Essay

Italianate Landscape with Town and Waterfall, date not known, by Follower of Jan Wyck

Read technical information about this painting resulting from examination and scientific analysis by conservators and conservation scientists at Tate

Fig.1 Follower of Jan Wyck Italianate Landscape with Town and Waterfall Date not known Oil paint on canvas 889 x 914 mm N02986

Fig.1
Follower of Jan Wyck
Italianate Landscape with Town and Waterfall
Date not known
Oil paint on canvas
889 x 914 mm
N02986

This painting is in oil paint on canvas measuring 889 x 914 mm. The coarse, plain woven canvas has a weave count of 9 vertical and 13 horizontal threads per square centimetre. The fabric is loosely woven with many slubs and the threads are of uneven thickness. There is cusping along the top and bottom edges but no cusping is present at the uprights (fig.2).1 Diagonal lines of cracking in the paint at both left corners suggests that the original stretcher had corner braces and that the painting has been reduced in width, as there are no comparable cracks at the right corners. The presence of the ground and the painted image on both vertical tacking edges informs us that the width has been reduced in size at both sides but with considerably more removed at the right. Adding the equivalent width of the left hand cracks to the overall width of the painting produces the probable original dimensions of 1220 x 914 mm.

Fig.2 X-radiograph of Italianate Landscape with Town and Waterfall

Fig.2
X-radiograph of Italianate Landscape with Town and Waterfall

The ground is reddish brown. Cross-sections show a complex construction of four distinct applications, as follows: the first coat is opaque pale orange in colour and the second a warm, opaque mid-brown. When dry this was coated with a thin, unpigmented substance; its fluorescence in ultraviolet light and positive response to Acid Fuchsin indicates that it is composed of animal glue size. Finally a second coat of the opaque mid-brown was applied over the whole surface (figs.3−7).

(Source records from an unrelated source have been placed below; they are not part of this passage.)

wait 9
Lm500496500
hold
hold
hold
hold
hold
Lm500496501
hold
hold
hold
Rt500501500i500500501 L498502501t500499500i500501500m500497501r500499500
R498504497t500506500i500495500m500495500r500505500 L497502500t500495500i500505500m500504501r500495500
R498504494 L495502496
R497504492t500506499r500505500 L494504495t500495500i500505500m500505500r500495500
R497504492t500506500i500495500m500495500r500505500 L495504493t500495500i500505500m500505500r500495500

No preparatory underdrawing was detectable with infra-red reflectography. The blue of the sky has smalt and lead white as its principal pigments, with vermilion, realgar, black and earth pigments added to vary the tones. Vermilion, realgar and red lake were used for the warm highlights on the figures.2 The varnish is composed of two coats of natural resin varnish, both of which have discoloured with age.